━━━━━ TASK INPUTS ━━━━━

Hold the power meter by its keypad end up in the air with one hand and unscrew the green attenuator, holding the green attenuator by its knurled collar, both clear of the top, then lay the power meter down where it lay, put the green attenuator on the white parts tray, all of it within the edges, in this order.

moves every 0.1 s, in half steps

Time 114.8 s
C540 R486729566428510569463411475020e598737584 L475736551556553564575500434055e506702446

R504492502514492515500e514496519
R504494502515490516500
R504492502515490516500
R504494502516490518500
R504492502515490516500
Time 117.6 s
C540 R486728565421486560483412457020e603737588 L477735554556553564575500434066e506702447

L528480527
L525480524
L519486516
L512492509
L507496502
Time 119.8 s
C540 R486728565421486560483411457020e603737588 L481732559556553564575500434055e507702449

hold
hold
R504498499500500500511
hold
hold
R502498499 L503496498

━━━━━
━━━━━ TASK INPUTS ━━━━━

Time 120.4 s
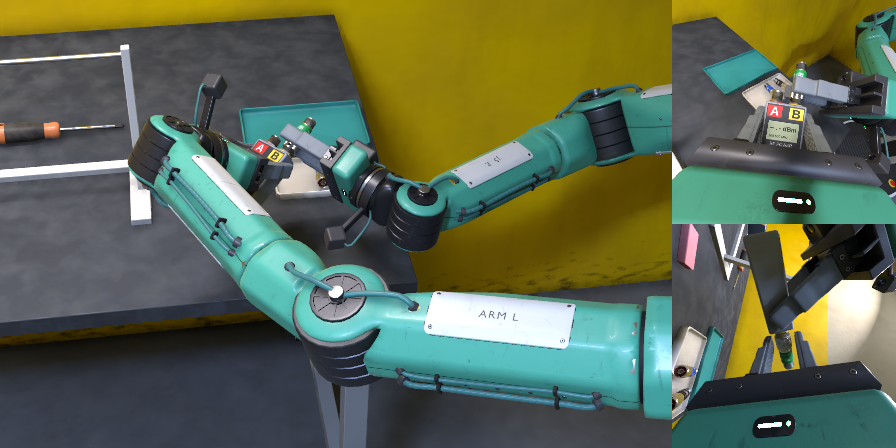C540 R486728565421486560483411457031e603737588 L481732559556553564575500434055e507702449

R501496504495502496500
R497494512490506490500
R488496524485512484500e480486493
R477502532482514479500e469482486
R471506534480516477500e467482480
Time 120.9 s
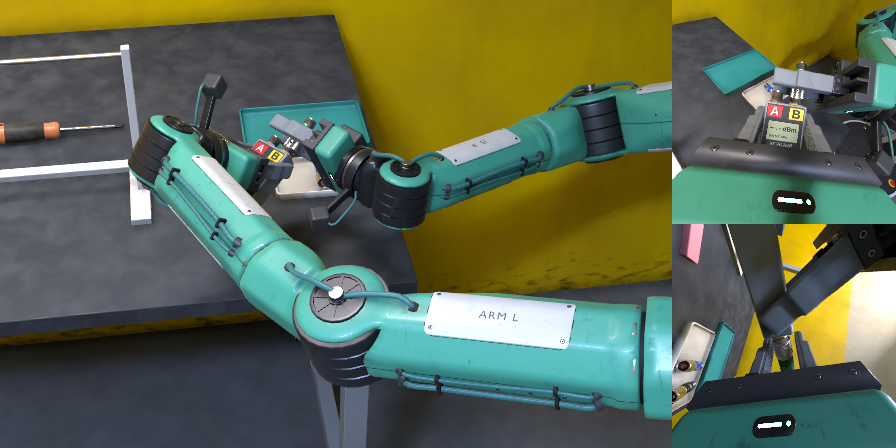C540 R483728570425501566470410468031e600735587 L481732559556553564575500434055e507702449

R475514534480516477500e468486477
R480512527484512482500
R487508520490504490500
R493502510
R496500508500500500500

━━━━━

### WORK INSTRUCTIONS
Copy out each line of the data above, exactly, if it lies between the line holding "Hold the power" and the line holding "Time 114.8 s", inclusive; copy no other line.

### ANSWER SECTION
Hold the power meter by its keypad end up in the air with one hand and unscrew the green attenuator, holding the green attenuator by its knurled collar, both clear of the top, then lay the power meter down where it lay, put the green attenuator on the white parts tray, all of it within the edges, in this order.

moves every 0.1 s, in half steps

Time 114.8 s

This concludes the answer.